The final comment I had on this slide was, the deferred revenue has gone down about $900,000 from last year. We are seeing fewer and fewer clients doing an annual prepayment. Many are moving to quarterly prepayments. Again, from our perspective, receivables are in good shape. So it's -- our customers, it's not a -- on the Property side, our customers are big insurance carriers for the most part. So it's not a challenge for us to see regular payments, and once they're paying, they pay regularly.

So that's our financial position. That summarizes, James, the highlights from the fourth quarter and 2016. So if I could turn it back to you for comments.


James R. Swayze, Symbility Solutions Inc. - CEO and Non-Independent Director [4]


Okay. Thanks very much, Blair. And moving right into my first slide. For the fourth consecutive

(technical difficulty)

we've seen a healthy rate of growth in all 3 of our segments, resulting in year-over-year growth figures of 20% for Property, 17% for Health and 23% for Intersect or our Strategic Services Segment.
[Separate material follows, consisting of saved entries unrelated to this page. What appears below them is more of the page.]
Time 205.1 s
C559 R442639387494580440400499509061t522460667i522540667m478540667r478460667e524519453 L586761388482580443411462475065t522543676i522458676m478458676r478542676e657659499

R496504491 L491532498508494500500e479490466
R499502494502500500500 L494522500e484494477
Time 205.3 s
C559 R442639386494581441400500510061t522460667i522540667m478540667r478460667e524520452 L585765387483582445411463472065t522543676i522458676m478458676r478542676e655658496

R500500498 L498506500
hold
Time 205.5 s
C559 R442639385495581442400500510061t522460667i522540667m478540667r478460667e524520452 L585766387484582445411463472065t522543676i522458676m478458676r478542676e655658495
And as Blair mentioned, considering that we now have a full year of services revenue for 2016, the overall revenue for Symbility is up by 29% in 2016 over 2015. So as stated earlier this year, we're expecting that 20% plus growth rate to continue into 2017. And given our revenue guidance of $40 million to $42 million in top line revenue, with a $2 million to $3 million in bottom line adjusted EBITDA.
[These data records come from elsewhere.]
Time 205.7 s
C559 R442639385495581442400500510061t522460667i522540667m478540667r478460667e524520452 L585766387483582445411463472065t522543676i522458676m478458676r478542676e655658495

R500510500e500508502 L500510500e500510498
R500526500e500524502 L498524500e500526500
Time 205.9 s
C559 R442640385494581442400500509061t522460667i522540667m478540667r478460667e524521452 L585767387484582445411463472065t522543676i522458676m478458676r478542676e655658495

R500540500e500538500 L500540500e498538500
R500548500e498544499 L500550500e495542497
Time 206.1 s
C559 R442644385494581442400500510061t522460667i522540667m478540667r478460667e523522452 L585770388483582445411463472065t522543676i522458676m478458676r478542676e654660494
So I'll carry through and start with the Property business. On the left side of the slide, I've summarized our pilot activity for 2016. Some of you on the line may recall that we decided to drop this metric in Q3, as we feel it's no longer truly reflective of our progress. But some shareholders were somewhat frustrated by that omission in Q3. The reason we feel it's not reflective is that we're now closing deals without pilots, especially with suppliers, where previously everyone required some form of a pilot. So if you compare the 10 wins through pilots to the 24 wins through contracts, the disparity is clear. So therefore, from here on out, we'll be detailing contract signings as a proxy for growth for all of our segments.

So the most positive growth that we've been experiencing lately is to the supply chain. The panel in the middle shows the past 4 years of cumulative assignments from independent adjusters and contractors in the U.S., in particular. In 2016, we have over 5 times the number of assignments we had in 2013, and that was a year in which we were at our peak production, with a top carrier in the U.S. market.
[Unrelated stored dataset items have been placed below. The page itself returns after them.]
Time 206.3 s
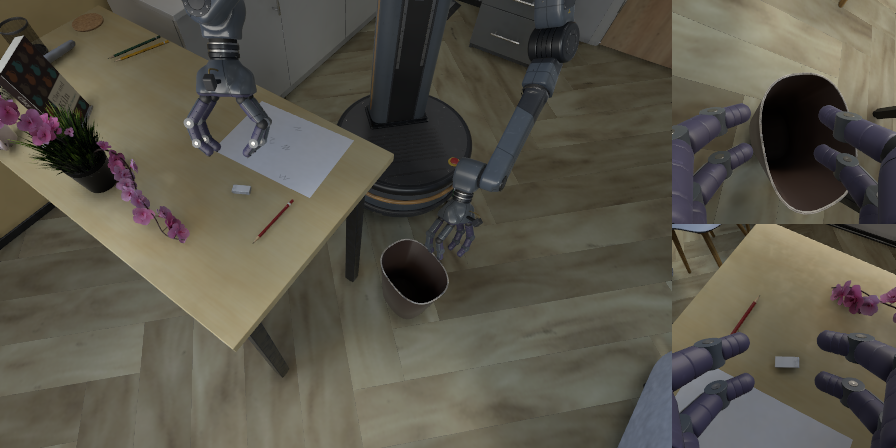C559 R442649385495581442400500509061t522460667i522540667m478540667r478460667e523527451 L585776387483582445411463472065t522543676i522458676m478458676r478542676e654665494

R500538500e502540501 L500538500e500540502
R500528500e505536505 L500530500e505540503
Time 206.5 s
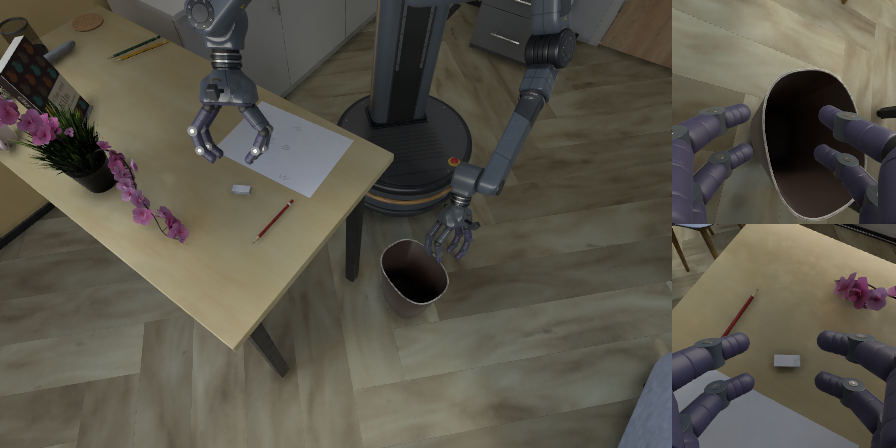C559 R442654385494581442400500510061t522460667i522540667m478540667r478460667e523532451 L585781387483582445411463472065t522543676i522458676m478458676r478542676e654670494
Now, looking at 2017 through the first 3 months of the year, we've already processed 30% more claim assignments than we did, again, in all of 2013.

So the more of the supply chain that we get onboard and train, the [stickier] we are with the carrier community, and the more revenue we generate per claim.

The addition of new online training modules has been one of the primary reasons for this accelerated usage by the supply chain. And where the U.S. is our most mature market, the trend we're seeing here is beginning to play out in European markets as well but at an earlier growth phase.

So carrying on to the next slide, and keeping with Property. I want to touch on a few more positive aspects of 2016, starting with our pipeline. I would've categorized 2014 and 2015 as years of expansion where the goal was to plant a flag in as many or more mature insurance markets globally. Where in 2016, the focus shifted towards entrenchment in these markets before the next wave of expansion.

This focus on our core markets now has us in active sales cycles with the majority of the top 10 insurance companies in the U.S. Internationally, we're engaged with many of the top 10 insurance carriers in multiple markets as well. So we've really done a great job entrenching ourselves in our core markets, and our pipeline has never been more robust.

One of the reasons for this successful growth to the pipeline is our ability to quickly integrate partner companies. We position our platform as the communication hub around a claim. And invariably, while many of these newer markets are not as evolved as North America, there is often some form of software used in some aspect of the claim where we need to integrate it into the hub.

In the (technical difficulty) market, for example, we have integrated the CoreLogic database for labor materials data, Enservio for contents pricing, ITEL for material evaluation and EagleView for aerial imagery for roofing, all feeding their specialized data into the claim file in our system in an automated fashion. So doing this in our new markets allows us to streamline the process by collecting a number of new service provider's data into a single electronic file for the insurance company. And by constantly adding new partners in every market as sort of nodes to the hub, we are better entrenching our position in those markets.

And finally, on this slide on the right-hand side, without a secure and stable platform, we would never add a single account. Our ability to demonstrate security through our ISO certifications gives us an opportunity to prove our value. And with the confidence provided with a platform stability of 99.9% uptime, new prospective customers need not be concerned over platform integrity. So having a (technical difficulty) platform with primary and redundant data centers located in 6 countries, serving 4 continents, without crashing year-in and year-out, has allowed Symbility to build a reputation for reliability to go along with our reputation as an innovator.

And with that, we'll move to the next slide. And this slide should explain why we're an innovator in the market, as it speaks to a couple of product initiatives that we introduced in 2016, that are both focused on the consumer.

We are still selling these products to insurance companies as a B2B sale, but the users are shifting from the insurance company professionals and supply chain to an insurance company's policyholders, and as such, the user interface and user experience, or UI, UX, as it's called, is critical to that customer loyalty.

So one example of this shift is the launch of our Symbility LINK Solution, on the left-hand side of the slide. An exciting new tool that brings us closer to an ever-growing B2C market. We launched it in the U.K. in 2016, where LINK is a white (technical difficulty) solution for insurance providers to offer monitoring capabilities to their customers when it comes to the claims process. So whether it's booking appointments, providing documents directly to policyholders or any of the other multitude of features that come along with the platform, LINK is unique and effective approach to minimizing inefficiencies in the claim process and providing consumers greater visibility through a very transparent tool.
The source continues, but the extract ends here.